The sex difference uncovered by the study might reflect a form of cognitive reserve in women that delays verbal memory decline until the disease becomes more advanced. According to the theory behind cognitive reserve, factors such as education, higher IQ, and occupational achievement allow patients to compensate for neuropathologic changes by, for example, engaging alternative brain networks.
But while the HpVR-by-sex interaction was significant in the study's aMCI group, it wasn't significant in the AD dementia group.
Dr Sundermann and her colleagues had predicted that the sex differences "would be completely abolished" in the AD group. However, while it was abolished for delayed recall, women maintained an advantage over men on the RAVLT immediate recall score, although Dr Sundermann noted that "it was much, much smaller" in the AD group compared with controls and the MCI group.
"Maybe there's not a complete abolishment of the sex difference, but it's highly minimized in the AD stages," she said.
The study didn't find a relationship between hippocampal volume and memory performance in healthy older adults. Previous ADNI studies had shown similar findings, so this wasn't unexpected, said Dr Sundermann.

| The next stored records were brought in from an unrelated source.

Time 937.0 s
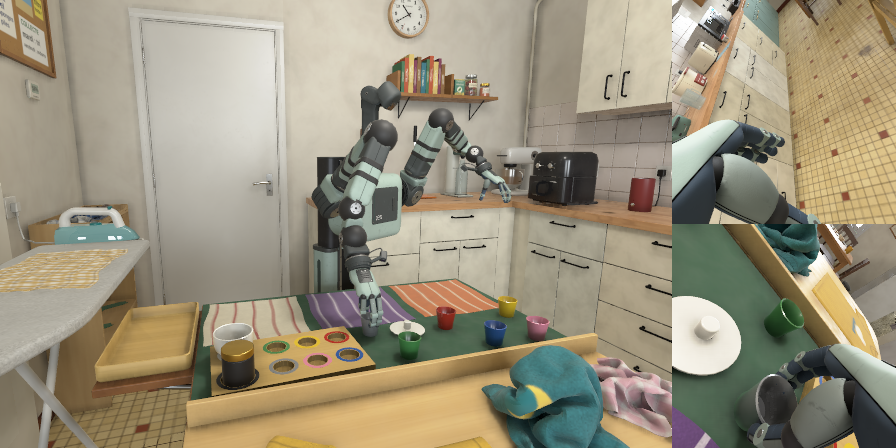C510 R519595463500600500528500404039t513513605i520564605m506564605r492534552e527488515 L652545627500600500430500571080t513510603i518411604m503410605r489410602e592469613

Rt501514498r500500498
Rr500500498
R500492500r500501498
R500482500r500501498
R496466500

"We think this lack of relationship may reflect a threshold effect," she said. "As long as the hippocampal volume remains above a certain level, it may not be associated with memory."
Paradoxical Differences
The results might help explain what the authors called the "paradoxical" sex differences in the incidence of aMCI vs AD dementia.
Some studies have reported that more men are diagnosed with MCI whereas more women have AD dementia. In the current study, a greater proportion of men than women had aMCI (56.8% vs 48.5%; P < .002) and a greater proportion of women had AD, although this wasn't significant (19.7% vs 17.8%; P = .08).
"What may be going on is that if women have this advantage in verbal memory, they are perhaps getting diagnosed with MCI later than men, and then once their decline starts, they're declining faster," said Dr Sundermann.
It's possible that women who have MCI during this "shorter window of time" are being missed in studies that assess patients maybe only once every year or two, said Dr Sundermann.
She noted that verbal memory is typically the first cognitive domain that declines in AD, and it's tests of this domain that are used to diagnose MCI and AD.
Dr Sundermann and her colleagues now plan to calculate norms based on sex, as well as on age and education, for these cognitive tests.
"We will then apply those to the data and see if perhaps we're picking up more women with MCI who with previous norms were identified as normal because their advantage in verbal memory might have masked any pathology that they already had."
Mary Sano, PhD, director, Alzheimer Disease Research Center, professor, Department of Psychiatry, Mount Sinai School of Medicine, and director of research, James J Peters Veterans Affairs Medical Center, Bronx, New York, coauthored an editorial that accompanied the study.
A "take-away" from this study for clinicians is that they might consider baseline cognitive testing in women, Dr Sano told Medscape Medical News. "The most important thing is not what your score is, but whether it's a change from where you used to be."
Clinicians might also consider taking more seriously a female patient's subjective memory symptoms, even if their initial impression is that the patient is cognitively intact, said Dr Sano. "Women's cognitive resilience is so high that unless you have an opportunity to watch whether or not it's changing, you might miss it."
The field in general needs to find better ways to detect early cognitive changes in women, possibly with more challenging tests or with better normative data, said Dr Sano.
Dr Sundermann and Dr Sano have disclosed no relevant financial relationships.